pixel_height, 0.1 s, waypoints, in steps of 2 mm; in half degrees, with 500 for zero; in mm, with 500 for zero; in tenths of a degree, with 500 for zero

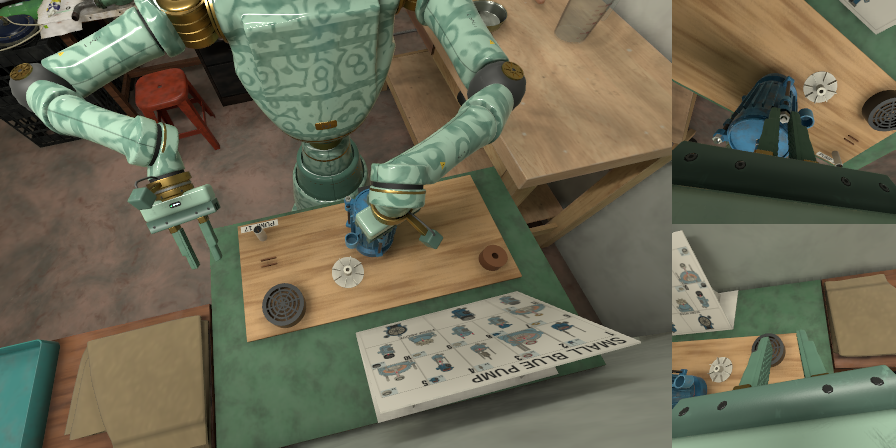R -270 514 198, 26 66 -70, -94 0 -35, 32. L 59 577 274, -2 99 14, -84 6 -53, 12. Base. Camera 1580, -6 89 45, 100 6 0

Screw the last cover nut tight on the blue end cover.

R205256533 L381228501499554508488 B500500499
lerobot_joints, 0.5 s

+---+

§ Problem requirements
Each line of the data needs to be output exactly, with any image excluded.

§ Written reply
pixel_height, 0.1 s, waypoints, in steps of 2 mm; in half degrees, with 500 for zero; in mm, with 500 for zero; in tenths of a degree, with 500 for zero

R -270 514 198, 26 66 -70, -94 0 -35, 32. L 59 577 274, -2 99 14, -84 6 -53, 12. Base. Camera 1580, -6 89 45, 100 6 0

Screw the last cover nut tight on the blue end cover.

R205256533 L381228501499554508488 B500500499
lerobot_joints, 0.5 s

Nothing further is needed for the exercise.